To say that one needs money to live is to but state the obvious , but even with inflation and all , I am wondering as to how much money does one really need to live in today’s age. The cost of living must be going up faster than our comprehension and experience. How else can one explain that Rs 35,000 crores is the estimated size of what could be the biggest income tax evasion scam in this country. India does not have a very healthy record of tax compliance and tax evasion has been quite the norm among the non salaried classes almost since the days of independence. Several rounds of VDIS including a fairly recent one that the current finance minister in an earlier avatar had introduced have had a rather modest success.
The reasons for tax evasion have generally been explained away as that the tax rates are unreasonably high , although there has been a very definite effort made in recent years to reduce the tax slabs and make them comparable with the tax regimes of other progressive countries. The effort has been understood to be reasonably successful and income tax collection has been increasing over the years.

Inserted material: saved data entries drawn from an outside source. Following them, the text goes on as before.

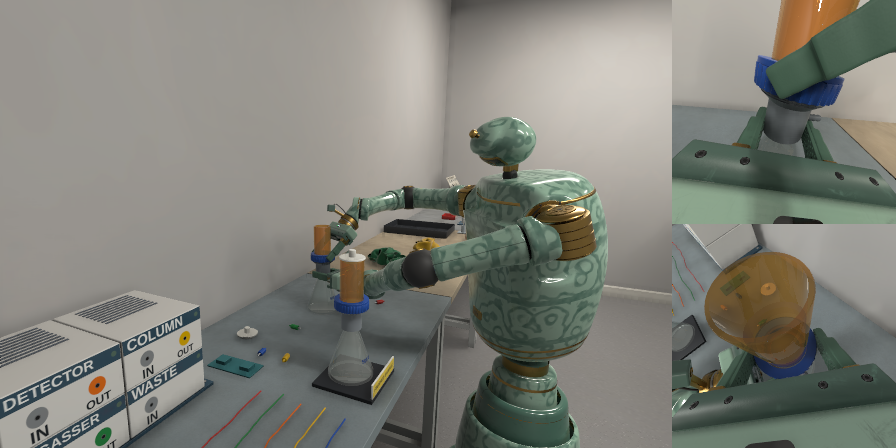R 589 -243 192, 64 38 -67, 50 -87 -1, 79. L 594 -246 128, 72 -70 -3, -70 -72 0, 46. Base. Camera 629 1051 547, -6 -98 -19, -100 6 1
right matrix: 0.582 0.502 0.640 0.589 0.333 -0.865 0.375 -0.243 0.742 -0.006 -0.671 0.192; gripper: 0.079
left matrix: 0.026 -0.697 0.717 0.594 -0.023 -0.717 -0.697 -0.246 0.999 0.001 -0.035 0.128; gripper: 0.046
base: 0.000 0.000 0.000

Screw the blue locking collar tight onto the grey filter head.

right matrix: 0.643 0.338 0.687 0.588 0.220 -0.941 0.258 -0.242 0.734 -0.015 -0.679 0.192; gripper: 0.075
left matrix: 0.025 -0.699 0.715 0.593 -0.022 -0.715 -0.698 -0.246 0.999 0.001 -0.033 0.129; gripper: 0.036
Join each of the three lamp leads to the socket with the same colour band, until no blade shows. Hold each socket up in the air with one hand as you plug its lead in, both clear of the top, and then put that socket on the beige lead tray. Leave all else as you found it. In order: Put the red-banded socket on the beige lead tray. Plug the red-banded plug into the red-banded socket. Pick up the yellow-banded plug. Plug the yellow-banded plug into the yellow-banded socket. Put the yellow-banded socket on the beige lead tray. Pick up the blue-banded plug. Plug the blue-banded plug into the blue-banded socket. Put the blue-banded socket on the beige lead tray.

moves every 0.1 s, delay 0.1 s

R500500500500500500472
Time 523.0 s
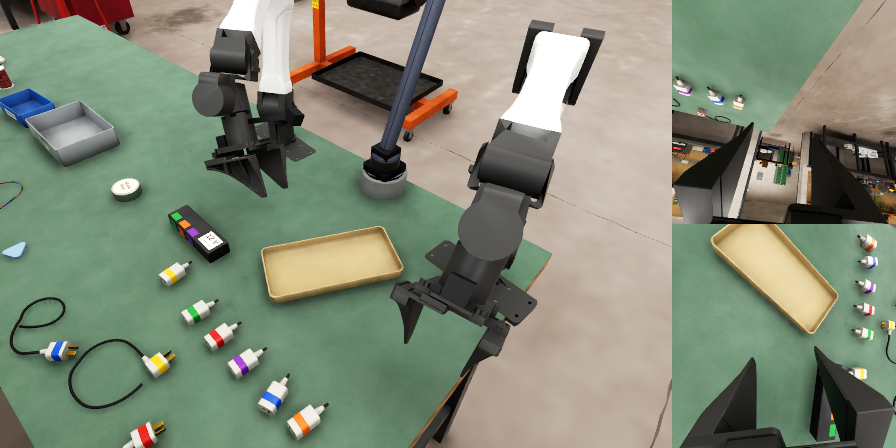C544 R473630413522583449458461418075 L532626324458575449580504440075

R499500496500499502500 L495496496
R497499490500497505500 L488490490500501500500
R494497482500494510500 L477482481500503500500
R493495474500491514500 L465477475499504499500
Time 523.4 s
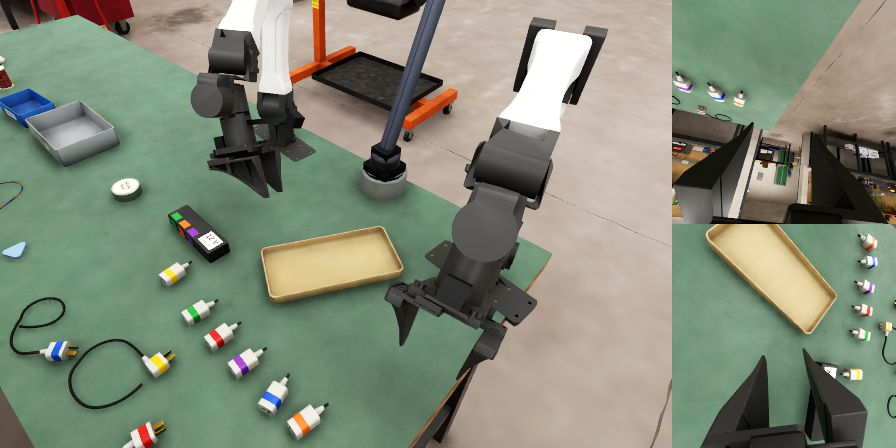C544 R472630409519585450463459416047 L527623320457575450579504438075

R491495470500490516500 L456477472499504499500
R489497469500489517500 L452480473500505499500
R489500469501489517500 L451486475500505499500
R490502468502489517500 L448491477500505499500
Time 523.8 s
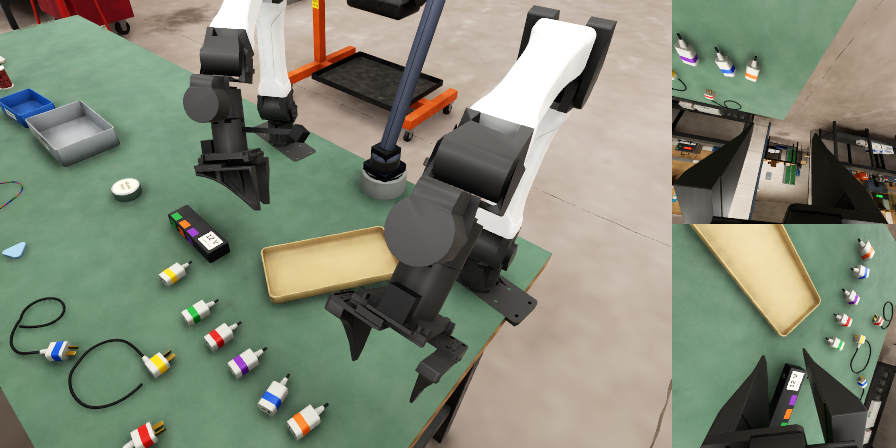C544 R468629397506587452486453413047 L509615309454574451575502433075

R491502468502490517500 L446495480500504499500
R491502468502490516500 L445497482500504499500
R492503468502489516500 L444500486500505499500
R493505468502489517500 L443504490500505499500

But what occurs to me is not the semantics of whether our tax rates are high or low and whether therefore it is fine therefore to evade them. What occurs to me is the larger moral question. In a country where so many farmers are daily committing suicide , because they cannot even afford square meals a day for themselves and their family , we have people evading tax to the tune of 20 to 30,000 crores of Rupees and then taking their seats in the race courses watching their thorough bred horses run and win some more money.
The fact that all this money has been accumulated through illegal means and tax evasion compounds the fault but even if all that money were legitimately earned and accounted for , the question would still arise in my mind as to how much money does one need to live, all right, even to live a life of comparative luxury perhaps. The merchant princes of Bombay of the nineteenth century , the first entrepreneurs and industrialists of modern India like say Jamsetji Tata were driven by an ideology and a vision that the purpose of wealth creation was that after keeping behind a legitimate proportion of it, the rest of it should go back to the society from whose labor it was generated in the first place. Similar sentiments have been expressed by N.R. Narayana Murthy of Infosys. On those foundations, modern Indian philanthropy was born and is sustained to this day
Today , reading these stories and others like it, I get the picture that for all the tall talk about Corporate Social Responsibility and all that blah by the various chambers of industry , our consciences are anesthetized and we are oblivious to any thing except our own advancement in life and the amoral pursuit of creature comforts. The Bible tells us plainly that we are called to be our brothers’ keepers and others like Jamsetji Tata have reflected the same thought in a different vocabulary but in today’s day and age , we are lost the ability to be the keepers of our own conscience , let alone think of our brother or our neighbor.